28. Oktober 2022 | München

Letzte Ruhestätte für wohnungslose
Menschen eingeweiht

In München werden wohnungslose Menschen in der Regel auf unterschiedlichen Friedhöfen beigesetzt. Oft geraten diese Gräber dann aber in Vergessenheit. Auf Initiative der Erzdiözese München und Freising sowie des kmfv und mit großer Unterstützung der Landeshauptstadt München wurde nunmehr ein eigenes Gräberfeld im Friedhof am Perlacher Forst durch Weihbischof Rupert Graf zu Stolberg eingeweiht.
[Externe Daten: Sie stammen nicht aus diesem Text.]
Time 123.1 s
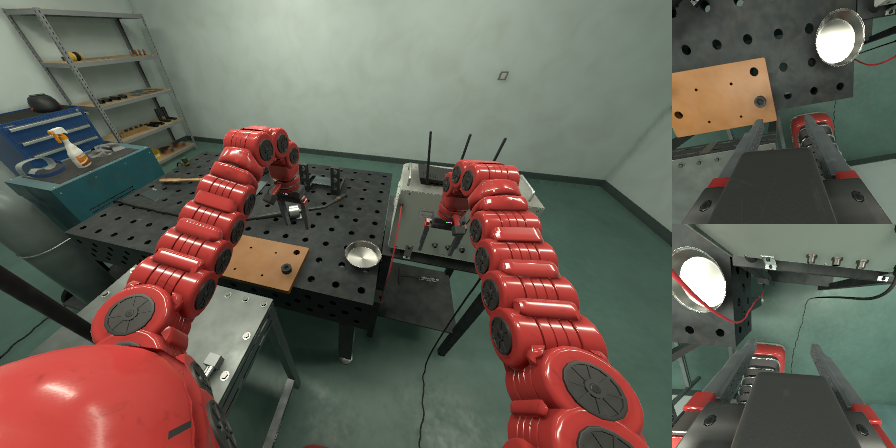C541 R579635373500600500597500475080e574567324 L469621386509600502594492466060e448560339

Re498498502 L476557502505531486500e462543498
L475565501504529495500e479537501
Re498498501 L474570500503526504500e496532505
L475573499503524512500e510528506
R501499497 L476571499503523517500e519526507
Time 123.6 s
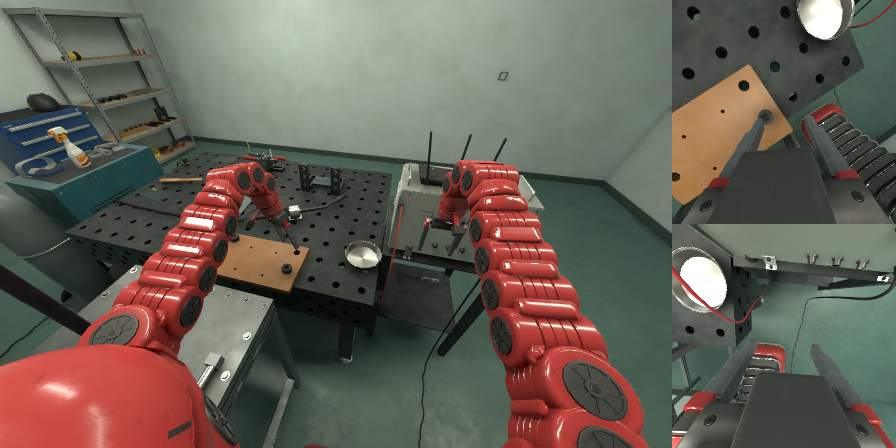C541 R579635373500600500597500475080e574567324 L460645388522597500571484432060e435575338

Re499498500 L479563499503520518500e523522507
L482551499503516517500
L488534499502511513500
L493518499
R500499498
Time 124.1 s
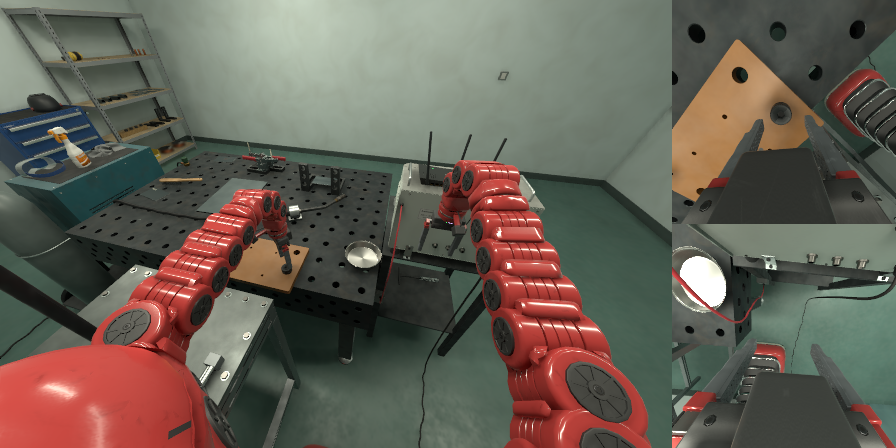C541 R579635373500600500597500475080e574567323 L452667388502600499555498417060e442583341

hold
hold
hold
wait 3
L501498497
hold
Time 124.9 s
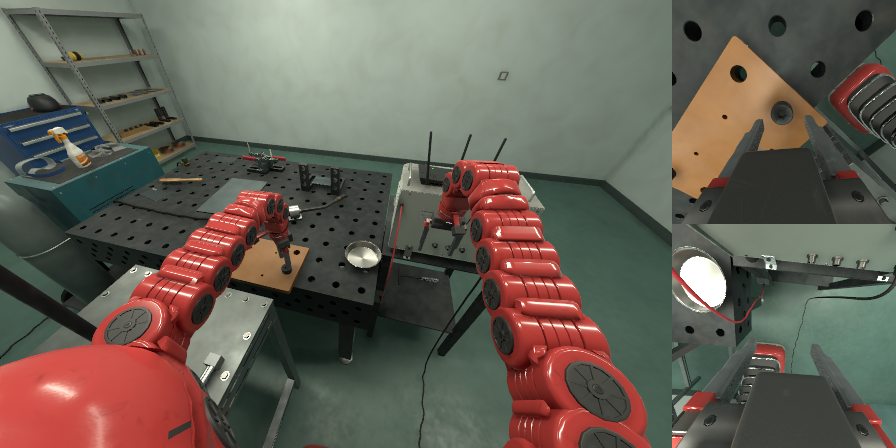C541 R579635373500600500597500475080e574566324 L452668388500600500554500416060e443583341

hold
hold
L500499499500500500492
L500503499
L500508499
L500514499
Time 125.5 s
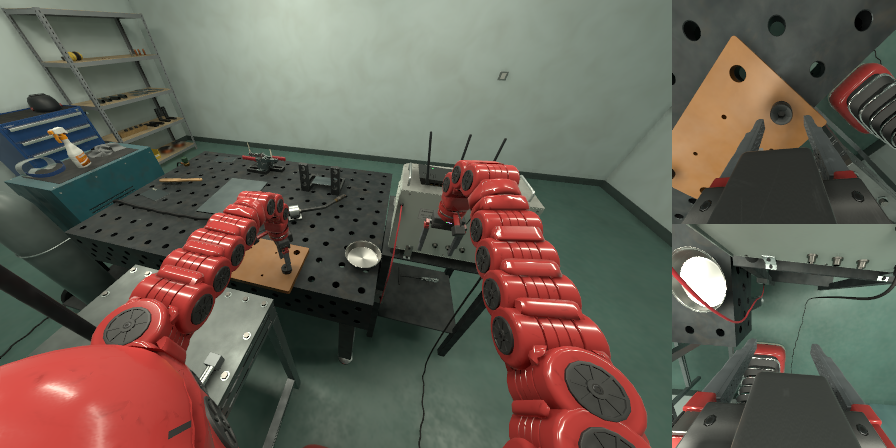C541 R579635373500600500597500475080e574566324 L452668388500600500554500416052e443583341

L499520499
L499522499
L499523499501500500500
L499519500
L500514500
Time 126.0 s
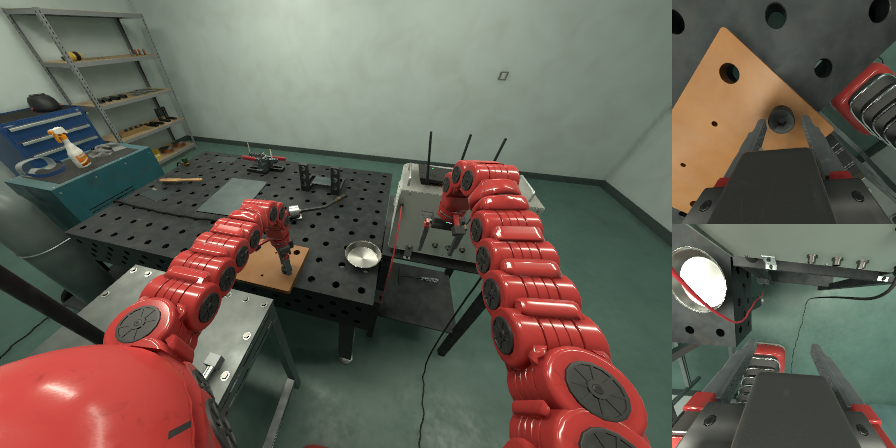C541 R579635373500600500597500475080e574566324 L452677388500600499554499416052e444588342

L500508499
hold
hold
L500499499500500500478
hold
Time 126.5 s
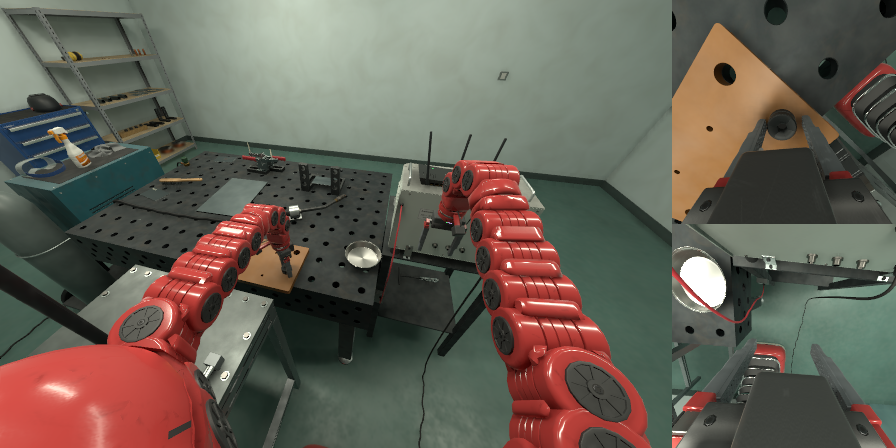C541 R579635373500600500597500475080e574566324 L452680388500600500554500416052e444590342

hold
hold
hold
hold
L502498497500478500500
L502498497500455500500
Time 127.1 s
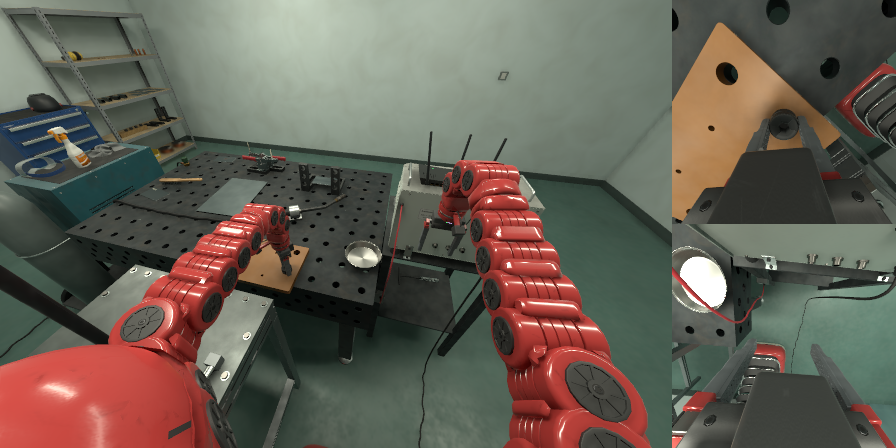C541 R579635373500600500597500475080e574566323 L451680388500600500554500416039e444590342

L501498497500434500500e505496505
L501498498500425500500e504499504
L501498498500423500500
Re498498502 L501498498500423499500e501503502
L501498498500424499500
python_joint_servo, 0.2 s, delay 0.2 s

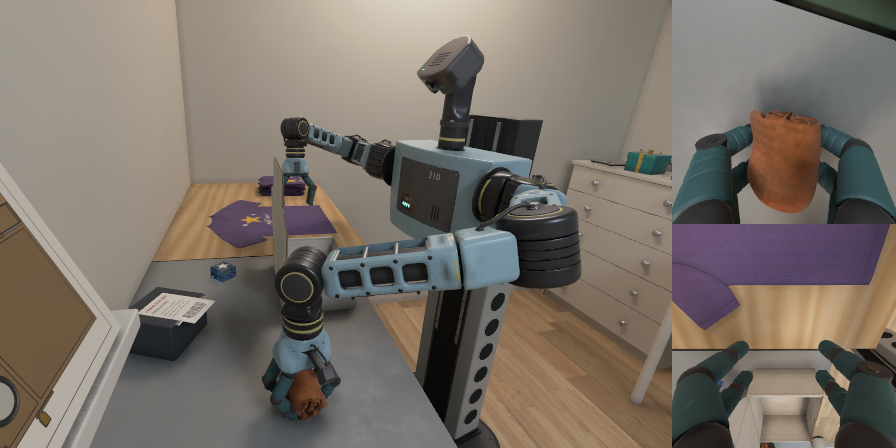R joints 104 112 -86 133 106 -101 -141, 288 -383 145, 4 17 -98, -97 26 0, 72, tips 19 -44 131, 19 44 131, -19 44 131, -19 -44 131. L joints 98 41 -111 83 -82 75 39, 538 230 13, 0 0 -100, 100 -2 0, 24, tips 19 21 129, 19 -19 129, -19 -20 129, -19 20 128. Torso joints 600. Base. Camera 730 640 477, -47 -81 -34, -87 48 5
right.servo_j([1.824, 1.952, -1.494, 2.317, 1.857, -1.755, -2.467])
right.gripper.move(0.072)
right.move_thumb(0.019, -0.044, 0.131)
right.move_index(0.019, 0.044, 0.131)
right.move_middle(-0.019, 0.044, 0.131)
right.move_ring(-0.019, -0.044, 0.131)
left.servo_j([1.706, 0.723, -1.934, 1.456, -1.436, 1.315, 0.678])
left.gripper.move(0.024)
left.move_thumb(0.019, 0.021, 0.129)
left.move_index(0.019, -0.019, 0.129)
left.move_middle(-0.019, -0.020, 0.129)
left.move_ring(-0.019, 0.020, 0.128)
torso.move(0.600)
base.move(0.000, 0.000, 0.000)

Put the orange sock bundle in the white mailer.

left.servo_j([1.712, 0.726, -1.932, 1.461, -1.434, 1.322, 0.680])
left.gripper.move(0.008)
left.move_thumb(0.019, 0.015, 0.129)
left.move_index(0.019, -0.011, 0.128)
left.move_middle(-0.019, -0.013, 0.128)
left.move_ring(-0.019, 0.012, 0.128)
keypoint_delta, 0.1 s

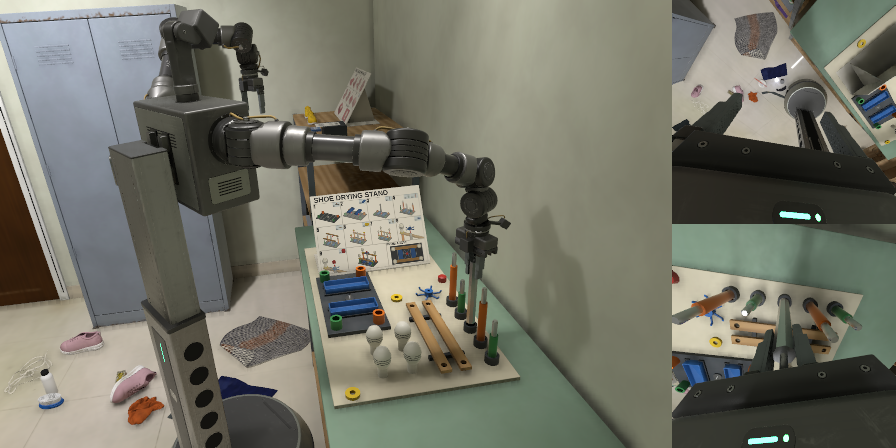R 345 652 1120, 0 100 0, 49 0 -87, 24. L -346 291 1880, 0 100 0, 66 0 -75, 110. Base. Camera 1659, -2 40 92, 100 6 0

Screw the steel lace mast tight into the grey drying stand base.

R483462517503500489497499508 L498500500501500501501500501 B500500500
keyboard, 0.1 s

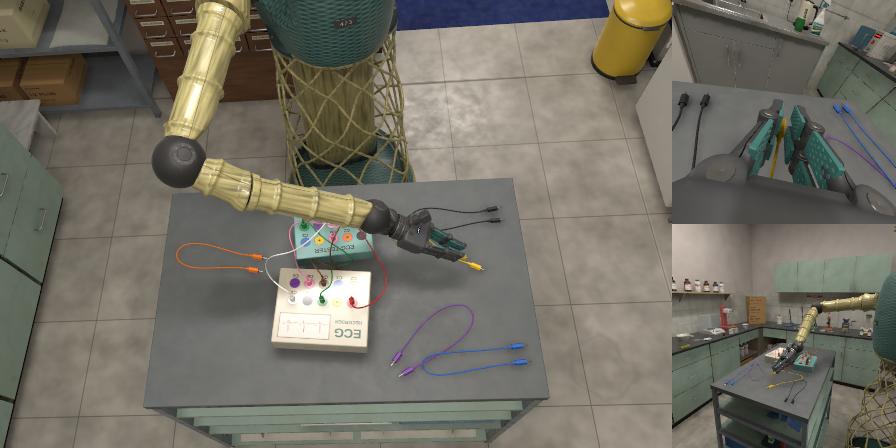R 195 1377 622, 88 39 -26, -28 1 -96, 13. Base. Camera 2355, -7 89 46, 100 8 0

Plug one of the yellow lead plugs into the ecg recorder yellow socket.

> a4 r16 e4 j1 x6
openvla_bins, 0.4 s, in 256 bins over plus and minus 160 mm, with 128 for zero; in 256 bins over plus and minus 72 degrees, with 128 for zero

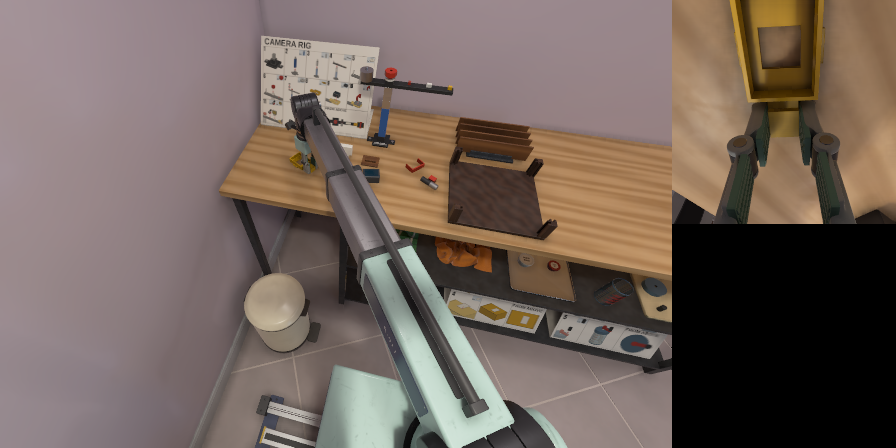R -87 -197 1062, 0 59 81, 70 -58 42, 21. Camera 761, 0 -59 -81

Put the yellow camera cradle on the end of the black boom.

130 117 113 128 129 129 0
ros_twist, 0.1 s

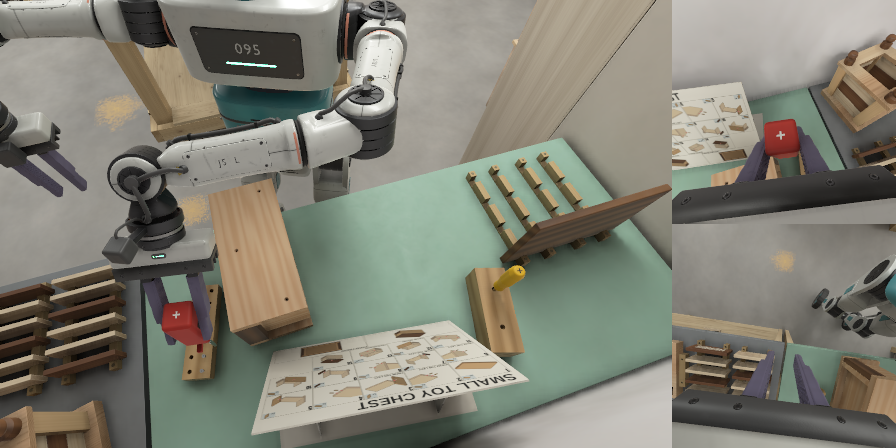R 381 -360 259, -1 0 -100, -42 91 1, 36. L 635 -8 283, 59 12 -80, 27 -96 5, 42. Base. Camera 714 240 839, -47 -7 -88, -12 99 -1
Es soll in Zukunft konfessionsunabhängig eine letzte Ruhestätte für die Verstorbenen sein.

 

 

 

 

 

 

 

 

 

 

 

 

 

Vor dem Hintergrund des großen Bedarfes an einer letzten Ruhestätte für wohnungslose Menschen wurde das neue Gräberfeld initiiert. Gestaltet und angelegt wurde das Gräberfeld von der Gräberverwaltung des Gesundheitsreferates. Eine Stele mit Inschrift weist nunmehr auf das liebevoll angelegte Gräberfeld hin. Zukünftig können konfessionsunabhängig die Träger der Wohnungslosenhilfe auf die Gräberverwaltung zugehen und verstorbene wohnungslose Menschen auf dem Gräberfeld würdevoll bestatten lassen.